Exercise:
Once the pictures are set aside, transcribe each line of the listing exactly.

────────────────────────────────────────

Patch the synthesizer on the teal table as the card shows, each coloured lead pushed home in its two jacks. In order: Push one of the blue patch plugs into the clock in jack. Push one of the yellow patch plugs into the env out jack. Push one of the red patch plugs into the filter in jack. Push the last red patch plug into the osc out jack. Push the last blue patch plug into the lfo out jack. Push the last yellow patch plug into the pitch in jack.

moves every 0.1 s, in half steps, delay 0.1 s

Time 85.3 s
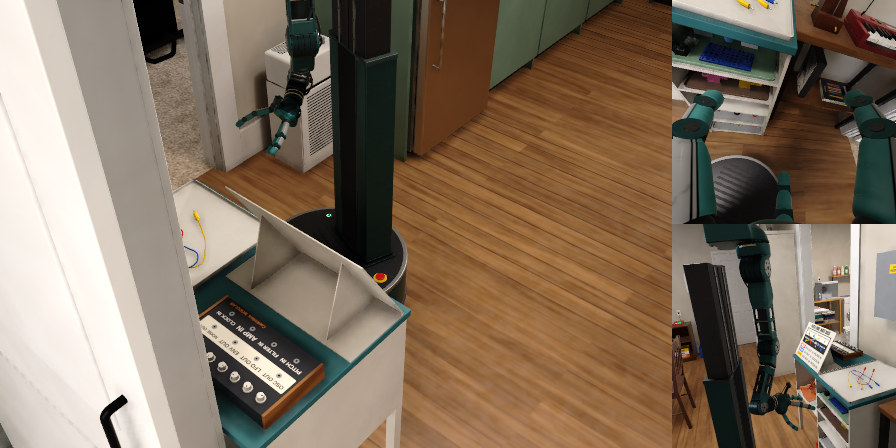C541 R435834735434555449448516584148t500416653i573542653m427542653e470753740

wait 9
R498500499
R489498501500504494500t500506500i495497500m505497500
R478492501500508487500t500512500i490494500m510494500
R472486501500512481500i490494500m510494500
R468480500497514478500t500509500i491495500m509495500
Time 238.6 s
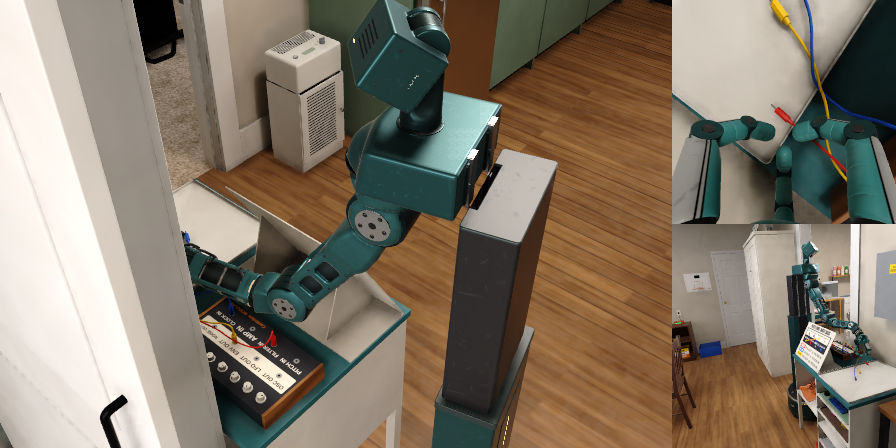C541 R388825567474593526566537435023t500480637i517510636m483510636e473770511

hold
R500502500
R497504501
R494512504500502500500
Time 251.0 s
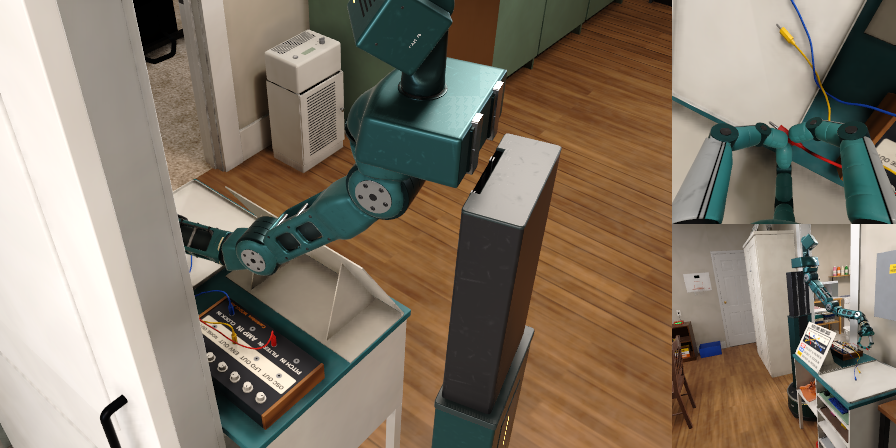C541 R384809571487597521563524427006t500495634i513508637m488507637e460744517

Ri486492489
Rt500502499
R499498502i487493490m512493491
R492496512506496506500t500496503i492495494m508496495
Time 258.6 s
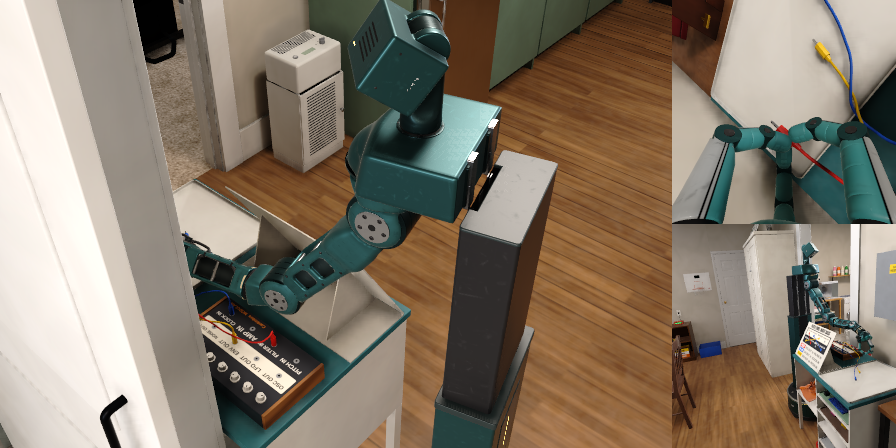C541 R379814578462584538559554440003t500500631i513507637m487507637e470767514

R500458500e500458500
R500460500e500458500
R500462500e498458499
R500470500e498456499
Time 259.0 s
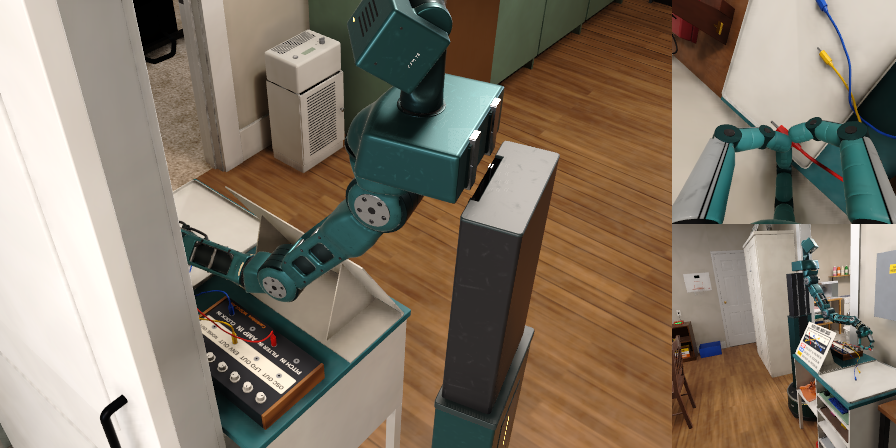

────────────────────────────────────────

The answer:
Patch the synthesizer on the teal table as the card shows, each coloured lead pushed home in its two jacks. In order: Push one of the blue patch plugs into the clock in jack. Push one of the yellow patch plugs into the env out jack. Push one of the red patch plugs into the filter in jack. Push the last red patch plug into the osc out jack. Push the last blue patch plug into the lfo out jack. Push the last yellow patch plug into the pitch in jack.

moves every 0.1 s, in half steps, delay 0.1 s

Time 85.3 s
C541 R435834735434555449448516584148t500416653i573542653m427542653e470753740

wait 9
R498500499
R489498501500504494500t500506500i495497500m505497500
R478492501500508487500t500512500i490494500m510494500
R472486501500512481500i490494500m510494500
R468480500497514478500t500509500i491495500m509495500
Time 238.6 s
C541 R388825567474593526566537435023t500480637i517510636m483510636e473770511

hold
R500502500
R497504501
R494512504500502500500
Time 251.0 s
C541 R384809571487597521563524427006t500495634i513508637m488507637e460744517

Ri486492489
Rt500502499
R499498502i487493490m512493491
R492496512506496506500t500496503i492495494m508496495
Time 258.6 s
C541 R379814578462584538559554440003t500500631i513507637m487507637e470767514

R500458500e500458500
R500460500e500458500
R500462500e498458499
R500470500e498456499
Time 259.0 s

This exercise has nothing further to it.